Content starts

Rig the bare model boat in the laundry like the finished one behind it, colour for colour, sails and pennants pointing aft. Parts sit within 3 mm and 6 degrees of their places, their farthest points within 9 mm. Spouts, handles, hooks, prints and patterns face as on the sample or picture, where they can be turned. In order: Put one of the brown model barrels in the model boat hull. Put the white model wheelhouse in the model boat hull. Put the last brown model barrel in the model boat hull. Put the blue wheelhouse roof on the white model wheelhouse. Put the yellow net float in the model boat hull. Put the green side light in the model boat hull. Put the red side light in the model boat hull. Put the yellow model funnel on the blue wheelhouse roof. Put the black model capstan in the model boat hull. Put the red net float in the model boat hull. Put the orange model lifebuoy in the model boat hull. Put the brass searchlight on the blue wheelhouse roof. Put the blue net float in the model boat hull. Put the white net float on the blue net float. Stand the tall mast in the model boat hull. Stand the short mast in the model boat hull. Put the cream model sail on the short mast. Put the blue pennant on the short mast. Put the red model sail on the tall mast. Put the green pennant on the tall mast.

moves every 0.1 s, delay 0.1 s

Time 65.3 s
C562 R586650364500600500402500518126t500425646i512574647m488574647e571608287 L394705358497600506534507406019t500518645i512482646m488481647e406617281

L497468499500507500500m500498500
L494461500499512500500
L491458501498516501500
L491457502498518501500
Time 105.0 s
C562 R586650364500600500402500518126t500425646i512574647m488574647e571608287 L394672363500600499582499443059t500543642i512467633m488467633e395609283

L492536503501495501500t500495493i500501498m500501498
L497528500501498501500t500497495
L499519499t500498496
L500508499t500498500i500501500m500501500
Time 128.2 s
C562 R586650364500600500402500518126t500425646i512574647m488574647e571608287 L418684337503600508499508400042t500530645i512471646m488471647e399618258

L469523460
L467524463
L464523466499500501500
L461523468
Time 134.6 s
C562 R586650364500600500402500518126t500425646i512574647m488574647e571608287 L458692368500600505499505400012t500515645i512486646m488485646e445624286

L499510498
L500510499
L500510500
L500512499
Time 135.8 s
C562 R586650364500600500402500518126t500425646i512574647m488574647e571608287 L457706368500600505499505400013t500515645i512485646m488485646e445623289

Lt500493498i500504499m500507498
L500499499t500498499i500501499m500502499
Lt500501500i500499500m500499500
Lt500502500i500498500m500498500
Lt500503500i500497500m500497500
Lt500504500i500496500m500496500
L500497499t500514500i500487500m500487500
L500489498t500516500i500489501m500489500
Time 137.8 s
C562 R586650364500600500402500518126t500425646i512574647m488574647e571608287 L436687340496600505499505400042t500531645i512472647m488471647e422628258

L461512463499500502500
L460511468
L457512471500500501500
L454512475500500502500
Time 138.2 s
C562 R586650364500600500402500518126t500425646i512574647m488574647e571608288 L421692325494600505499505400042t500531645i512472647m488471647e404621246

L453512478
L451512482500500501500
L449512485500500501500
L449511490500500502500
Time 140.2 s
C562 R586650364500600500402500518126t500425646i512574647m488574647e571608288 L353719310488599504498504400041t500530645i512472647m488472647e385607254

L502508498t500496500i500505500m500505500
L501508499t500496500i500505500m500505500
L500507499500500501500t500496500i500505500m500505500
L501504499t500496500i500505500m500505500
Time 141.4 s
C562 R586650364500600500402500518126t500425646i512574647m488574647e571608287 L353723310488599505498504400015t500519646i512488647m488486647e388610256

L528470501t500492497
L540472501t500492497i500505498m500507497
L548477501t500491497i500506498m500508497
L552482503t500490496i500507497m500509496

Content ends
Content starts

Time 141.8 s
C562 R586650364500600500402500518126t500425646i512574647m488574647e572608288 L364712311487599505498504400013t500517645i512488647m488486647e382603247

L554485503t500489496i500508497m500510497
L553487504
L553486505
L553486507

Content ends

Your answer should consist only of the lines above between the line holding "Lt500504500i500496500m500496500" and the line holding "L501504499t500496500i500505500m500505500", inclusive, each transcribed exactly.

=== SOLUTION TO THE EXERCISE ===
Lt500504500i500496500m500496500
L500497499t500514500i500487500m500487500
L500489498t500516500i500489501m500489500
Time 137.8 s
C562 R586650364500600500402500518126t500425646i512574647m488574647e571608287 L436687340496600505499505400042t500531645i512472647m488471647e422628258

L461512463499500502500
L460511468
L457512471500500501500
L454512475500500502500
Time 138.2 s
C562 R586650364500600500402500518126t500425646i512574647m488574647e571608288 L421692325494600505499505400042t500531645i512472647m488471647e404621246

L453512478
L451512482500500501500
L449512485500500501500
L449511490500500502500
Time 140.2 s
C562 R586650364500600500402500518126t500425646i512574647m488574647e571608288 L353719310488599504498504400041t500530645i512472647m488472647e385607254

L502508498t500496500i500505500m500505500
L501508499t500496500i500505500m500505500
L500507499500500501500t500496500i500505500m500505500
L501504499t500496500i500505500m500505500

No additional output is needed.